Intanto la resa dei conti nel Paese prosegue inesorabile. Il ministero della Difesa ha avviato un’indagine su tutti i giudici e procuratori militari, sospendendone al momento 262. In manette sono finiti anche due giudici della Corte costituzionale

Proseguono senza sosta le purghe nel mondo dell’istruzione. Il ministero dell’Educazione ha annunciato di aver sospeso altri 6.538 dipendenti, dopo i 15.200 già allontanati ieri e i 21 mila a cui è stata tolta la licenza per insegnare nelle scuole private. Lo riporta la Cnn Turk.
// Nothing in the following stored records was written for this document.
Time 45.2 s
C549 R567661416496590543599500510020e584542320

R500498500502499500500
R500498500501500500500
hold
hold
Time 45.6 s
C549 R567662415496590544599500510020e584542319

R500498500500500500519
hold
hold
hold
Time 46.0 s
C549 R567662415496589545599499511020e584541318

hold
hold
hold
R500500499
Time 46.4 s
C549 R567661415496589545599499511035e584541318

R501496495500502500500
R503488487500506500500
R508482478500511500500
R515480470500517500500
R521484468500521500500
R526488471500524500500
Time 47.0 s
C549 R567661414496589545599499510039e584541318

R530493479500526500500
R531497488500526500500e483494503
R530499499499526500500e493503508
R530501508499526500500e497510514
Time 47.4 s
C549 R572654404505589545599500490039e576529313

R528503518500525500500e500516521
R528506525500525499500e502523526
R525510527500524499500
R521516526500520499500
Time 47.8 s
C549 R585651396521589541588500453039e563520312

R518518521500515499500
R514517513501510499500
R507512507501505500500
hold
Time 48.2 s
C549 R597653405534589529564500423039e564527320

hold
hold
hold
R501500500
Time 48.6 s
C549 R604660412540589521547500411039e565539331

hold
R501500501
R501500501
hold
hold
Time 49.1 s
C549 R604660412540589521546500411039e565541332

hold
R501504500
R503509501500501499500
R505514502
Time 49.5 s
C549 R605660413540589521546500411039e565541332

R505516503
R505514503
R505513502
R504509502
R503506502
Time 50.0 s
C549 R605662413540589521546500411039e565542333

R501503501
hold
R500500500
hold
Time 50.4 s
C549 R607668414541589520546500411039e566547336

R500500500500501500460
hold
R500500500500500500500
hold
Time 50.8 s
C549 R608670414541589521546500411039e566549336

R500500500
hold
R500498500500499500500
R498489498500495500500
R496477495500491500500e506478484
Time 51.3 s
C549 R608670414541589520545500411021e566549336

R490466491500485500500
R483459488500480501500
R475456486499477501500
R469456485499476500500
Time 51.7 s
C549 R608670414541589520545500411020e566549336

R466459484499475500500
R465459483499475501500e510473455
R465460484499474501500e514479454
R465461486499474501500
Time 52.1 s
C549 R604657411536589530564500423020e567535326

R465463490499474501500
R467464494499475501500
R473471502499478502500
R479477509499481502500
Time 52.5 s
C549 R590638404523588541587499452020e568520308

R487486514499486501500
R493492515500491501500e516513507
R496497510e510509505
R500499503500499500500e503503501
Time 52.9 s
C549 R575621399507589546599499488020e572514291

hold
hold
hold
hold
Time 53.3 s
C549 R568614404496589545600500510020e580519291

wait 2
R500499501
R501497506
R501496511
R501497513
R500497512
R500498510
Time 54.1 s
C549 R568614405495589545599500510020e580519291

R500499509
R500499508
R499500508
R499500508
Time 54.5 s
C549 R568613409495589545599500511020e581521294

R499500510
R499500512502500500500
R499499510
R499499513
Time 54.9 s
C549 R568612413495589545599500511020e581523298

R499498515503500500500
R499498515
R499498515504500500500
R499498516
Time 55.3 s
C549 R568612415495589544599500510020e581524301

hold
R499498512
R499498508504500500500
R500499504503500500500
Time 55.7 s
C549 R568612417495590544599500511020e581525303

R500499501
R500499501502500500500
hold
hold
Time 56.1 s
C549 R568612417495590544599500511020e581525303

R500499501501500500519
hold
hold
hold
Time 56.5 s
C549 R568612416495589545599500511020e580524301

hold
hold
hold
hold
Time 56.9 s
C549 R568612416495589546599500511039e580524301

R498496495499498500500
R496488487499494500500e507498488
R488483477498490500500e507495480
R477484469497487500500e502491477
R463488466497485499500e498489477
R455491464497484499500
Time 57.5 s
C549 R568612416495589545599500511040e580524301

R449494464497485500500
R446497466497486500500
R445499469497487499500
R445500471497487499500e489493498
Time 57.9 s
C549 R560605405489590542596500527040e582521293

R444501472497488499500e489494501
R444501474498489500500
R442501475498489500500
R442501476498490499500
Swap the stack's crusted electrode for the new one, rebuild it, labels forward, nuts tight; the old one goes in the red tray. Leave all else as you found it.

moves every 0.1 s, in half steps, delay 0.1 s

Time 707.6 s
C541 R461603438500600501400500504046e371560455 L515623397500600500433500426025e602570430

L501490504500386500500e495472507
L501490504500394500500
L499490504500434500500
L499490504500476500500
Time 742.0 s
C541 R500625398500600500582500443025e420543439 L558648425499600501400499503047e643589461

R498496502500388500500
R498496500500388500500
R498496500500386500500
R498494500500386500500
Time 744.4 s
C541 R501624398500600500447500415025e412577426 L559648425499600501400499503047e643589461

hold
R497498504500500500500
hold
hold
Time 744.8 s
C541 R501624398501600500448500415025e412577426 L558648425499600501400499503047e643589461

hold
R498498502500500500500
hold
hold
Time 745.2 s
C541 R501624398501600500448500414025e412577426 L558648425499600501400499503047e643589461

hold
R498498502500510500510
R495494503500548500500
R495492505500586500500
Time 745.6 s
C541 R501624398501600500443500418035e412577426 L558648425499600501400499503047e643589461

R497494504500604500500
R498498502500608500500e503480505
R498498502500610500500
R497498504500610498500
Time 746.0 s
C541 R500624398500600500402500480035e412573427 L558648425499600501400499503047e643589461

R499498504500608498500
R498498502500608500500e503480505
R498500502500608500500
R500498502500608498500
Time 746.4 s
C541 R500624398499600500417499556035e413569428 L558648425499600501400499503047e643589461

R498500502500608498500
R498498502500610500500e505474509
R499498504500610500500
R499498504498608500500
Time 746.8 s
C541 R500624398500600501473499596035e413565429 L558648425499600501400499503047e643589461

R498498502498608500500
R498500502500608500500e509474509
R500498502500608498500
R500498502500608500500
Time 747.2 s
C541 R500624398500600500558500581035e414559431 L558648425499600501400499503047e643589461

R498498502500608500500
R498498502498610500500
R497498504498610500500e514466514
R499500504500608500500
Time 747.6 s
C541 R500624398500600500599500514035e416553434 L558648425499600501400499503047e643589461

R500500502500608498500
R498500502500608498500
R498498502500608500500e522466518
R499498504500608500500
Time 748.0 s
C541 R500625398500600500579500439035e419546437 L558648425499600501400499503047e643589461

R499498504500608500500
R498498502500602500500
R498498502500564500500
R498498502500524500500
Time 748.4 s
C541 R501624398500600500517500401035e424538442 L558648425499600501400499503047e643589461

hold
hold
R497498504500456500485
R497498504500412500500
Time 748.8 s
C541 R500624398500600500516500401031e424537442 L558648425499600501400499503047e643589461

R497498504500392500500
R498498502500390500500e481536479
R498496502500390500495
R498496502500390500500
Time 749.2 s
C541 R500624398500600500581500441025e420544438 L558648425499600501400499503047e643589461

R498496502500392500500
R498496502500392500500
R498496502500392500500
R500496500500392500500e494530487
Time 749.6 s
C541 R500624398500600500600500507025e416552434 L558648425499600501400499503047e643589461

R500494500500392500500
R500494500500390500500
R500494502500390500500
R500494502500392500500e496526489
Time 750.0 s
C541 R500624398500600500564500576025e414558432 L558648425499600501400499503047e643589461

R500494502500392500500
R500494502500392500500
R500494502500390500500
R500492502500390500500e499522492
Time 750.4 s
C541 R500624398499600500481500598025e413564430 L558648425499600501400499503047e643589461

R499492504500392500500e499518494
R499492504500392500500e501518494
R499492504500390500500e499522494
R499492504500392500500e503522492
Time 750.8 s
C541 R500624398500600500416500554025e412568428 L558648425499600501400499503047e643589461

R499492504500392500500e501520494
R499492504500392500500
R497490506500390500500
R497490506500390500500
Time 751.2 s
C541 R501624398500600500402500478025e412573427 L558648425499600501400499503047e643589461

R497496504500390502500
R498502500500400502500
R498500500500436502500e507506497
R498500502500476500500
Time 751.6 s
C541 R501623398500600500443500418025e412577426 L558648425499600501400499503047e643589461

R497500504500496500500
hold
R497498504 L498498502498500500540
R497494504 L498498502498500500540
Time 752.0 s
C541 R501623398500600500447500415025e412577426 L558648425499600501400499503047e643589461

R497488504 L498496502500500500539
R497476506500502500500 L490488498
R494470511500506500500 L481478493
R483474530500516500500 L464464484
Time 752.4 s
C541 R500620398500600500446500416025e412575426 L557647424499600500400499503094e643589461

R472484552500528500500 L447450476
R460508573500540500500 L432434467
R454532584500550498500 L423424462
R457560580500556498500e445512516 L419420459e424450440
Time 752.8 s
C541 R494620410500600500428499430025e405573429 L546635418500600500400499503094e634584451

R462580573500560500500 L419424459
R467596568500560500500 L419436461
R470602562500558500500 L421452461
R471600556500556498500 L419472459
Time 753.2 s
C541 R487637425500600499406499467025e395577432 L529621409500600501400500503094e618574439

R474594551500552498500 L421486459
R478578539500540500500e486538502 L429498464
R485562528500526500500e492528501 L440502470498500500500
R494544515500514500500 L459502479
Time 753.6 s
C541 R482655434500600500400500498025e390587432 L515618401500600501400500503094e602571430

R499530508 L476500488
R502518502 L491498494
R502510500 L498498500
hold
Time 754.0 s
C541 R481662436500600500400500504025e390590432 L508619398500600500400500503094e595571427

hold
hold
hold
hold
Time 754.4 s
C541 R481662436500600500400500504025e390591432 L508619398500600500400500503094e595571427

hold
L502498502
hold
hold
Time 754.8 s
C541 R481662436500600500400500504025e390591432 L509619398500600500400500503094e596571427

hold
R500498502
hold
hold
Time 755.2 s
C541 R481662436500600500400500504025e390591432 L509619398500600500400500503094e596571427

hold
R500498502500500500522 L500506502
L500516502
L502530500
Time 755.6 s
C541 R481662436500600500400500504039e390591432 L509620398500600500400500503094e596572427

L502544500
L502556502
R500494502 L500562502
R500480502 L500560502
Il rettore dell’Università di Gazi ad Ankara, Suleyman Buyukberber, è stato arrestato, poco dopo essere stato rimosso dal suo incarico. Dopo centinaia di allontanamenti, si tratta del primo arresto noto di un accademico a seguito del fallito golpe.

Ci sono notizie di “estese torture” contro militari detenuti in isolamento presso la centrale di polizia di Ankara. Lo scrive su Twitter Andrew Gardner, analista di Amnesty International esperto di Turchia, che denuncia una repressione di proporzioni eccezionali anche sulla stampa, proprio mentre i giornalisti cercano di indagare sui misteri del golpe. Almeno 24 radio e tv considerate vicine a Gulen sono state chiuse, mentre venivano ritirati gli accrediti stampa di 35 reporter e arrestato il direttore del giornale Meydan, Levent Kenez. Bloccata anche la diffusione del settimanale satirico Leman, tra i più letti in Turchia, colpevole di aver più volte ricordato i legami storici tra Erdogan e Gulen, prima della rottura del 2013.

Dopo quasi 60 mila epurazioni e 10 mila arresti, per le strade della Turchia, la tensione continua a crescere. “Feto (Gulen, ndr), cane del diavolo, impiccheremo te e i tuoi cani al vostro stesso guinzaglio”, recita in queste ore un gigantesco striscione a piazza Taksim a Istanbul, appeso dalle folle pro-Erdogan sulla facciata del centro culturale Ataturk, un tempo fortino della rivolta anti-governativa di Gezi Park. A fianco, due maxi ritratti proprio del presidente turco.